For my last idea, I came up with a pair of snow shoes that have heat radiating from the bottom, and called them "Melt-A-Path Snow Shoes". This would allow a more lazy snow shoer to still do the sport- without having to trek through the heavy snow! The shoes would actually melt the shoer a path through the snow, getting them to their destination and creating a path leisurely and timely.

The three sub categories I chose were: Snow Pants and Mittens, Sledding, and Ice.

PB Banana & Mojito Cookies!


I decided that I would take two paths on this assignment: a more traditional path where I knew the ingredients would work well, and work well in a cookie as far as taste, and a less traditional method with a more unconventional taste.

Cookie One: Peanut Butter Chocolate Banana cookies. I started with a peanut butter cookie base: peanut butter, flour, brown sugar, egg, etc. I decided to leave the milk out because when I mashed up the bananas with my hands (four of them), they almost became liquified. Even leaving the milk out there was too much liquid in the dough, so I had to add an extra cup and a half of flour!

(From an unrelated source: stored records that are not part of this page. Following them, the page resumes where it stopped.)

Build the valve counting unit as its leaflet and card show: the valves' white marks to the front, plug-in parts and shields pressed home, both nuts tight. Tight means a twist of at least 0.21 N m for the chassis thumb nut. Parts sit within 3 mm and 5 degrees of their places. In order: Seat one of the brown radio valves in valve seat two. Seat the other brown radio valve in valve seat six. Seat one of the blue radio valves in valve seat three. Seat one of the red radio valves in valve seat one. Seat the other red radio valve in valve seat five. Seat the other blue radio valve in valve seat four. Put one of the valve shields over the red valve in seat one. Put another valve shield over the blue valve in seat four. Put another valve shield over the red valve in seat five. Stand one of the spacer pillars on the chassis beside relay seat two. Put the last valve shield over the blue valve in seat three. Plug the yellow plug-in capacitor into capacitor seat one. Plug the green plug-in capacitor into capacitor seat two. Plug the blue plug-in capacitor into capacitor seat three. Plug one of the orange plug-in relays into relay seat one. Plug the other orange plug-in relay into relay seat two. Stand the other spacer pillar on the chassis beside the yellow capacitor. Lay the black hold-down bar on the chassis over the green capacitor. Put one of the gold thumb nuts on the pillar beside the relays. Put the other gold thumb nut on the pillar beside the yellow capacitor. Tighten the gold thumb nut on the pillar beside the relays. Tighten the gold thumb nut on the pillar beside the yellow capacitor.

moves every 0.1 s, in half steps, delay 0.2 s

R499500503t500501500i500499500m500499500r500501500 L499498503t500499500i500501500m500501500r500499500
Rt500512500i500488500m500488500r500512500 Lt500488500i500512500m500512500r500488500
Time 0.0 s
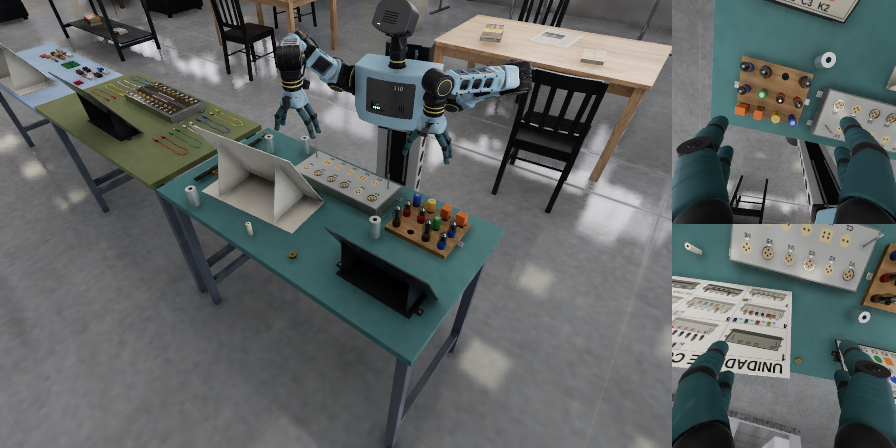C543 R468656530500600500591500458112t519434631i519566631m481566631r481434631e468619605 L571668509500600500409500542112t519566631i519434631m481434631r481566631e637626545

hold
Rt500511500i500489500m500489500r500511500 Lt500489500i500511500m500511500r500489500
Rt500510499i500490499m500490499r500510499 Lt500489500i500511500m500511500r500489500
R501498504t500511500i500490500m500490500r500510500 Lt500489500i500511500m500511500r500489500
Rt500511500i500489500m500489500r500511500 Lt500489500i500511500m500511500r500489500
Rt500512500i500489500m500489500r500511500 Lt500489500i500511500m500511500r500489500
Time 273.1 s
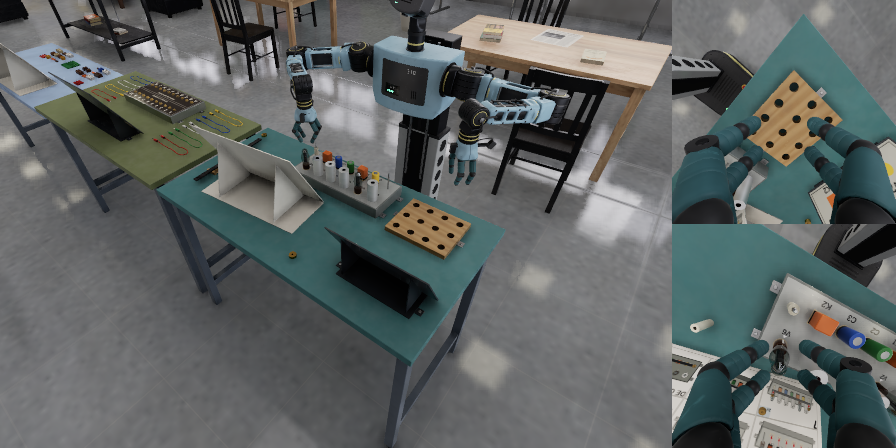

I rolled the dough into balls thinking that since they were so moist, they would flatten out when I baked them. After baking for about 7 minutes, I checked the cookies and they were not flattening like I had hoped, so I pressed each cookie with a fork. Some of them didn't flatten like I was thinking they would, because they were so hot. Next time, I would press them before baking them at all!

I continued to bake them for about another 2 to 3 minutes, let them cool, and added the frosting.






The "frosting" on these cookies is a mixture of Nutella and peanut butter (where the chocolate comes into play).

Cookie Two: Mojito cookies

For the mojito cookies, I chose to use a simple sugar cookie base recipe. Flour, baking soda, baking powder, sugar and egg were used, as well as mojito flavored drink mix and lime juice. The cookies came out looking just like sugar cookies; but definitely not tasting the same! They have a sort of zing to them. For the frosting, I used a simple vanilla frosting and mixed in the mojito flavoring as well as more lime juice. The garnish on the top is a mint leaf, to carry on the theme of the mojito.

I decided to not substitute any ingredients, but to just add ingredients to the recipe, and it ended up working pretty well!





Overall, I was very surprised by this assignment. I was expecting to have an extremely difficult time, and as it was definitely not an easy task, I didn't end up totally butchering either recipe! (Or burning any cookies ;)).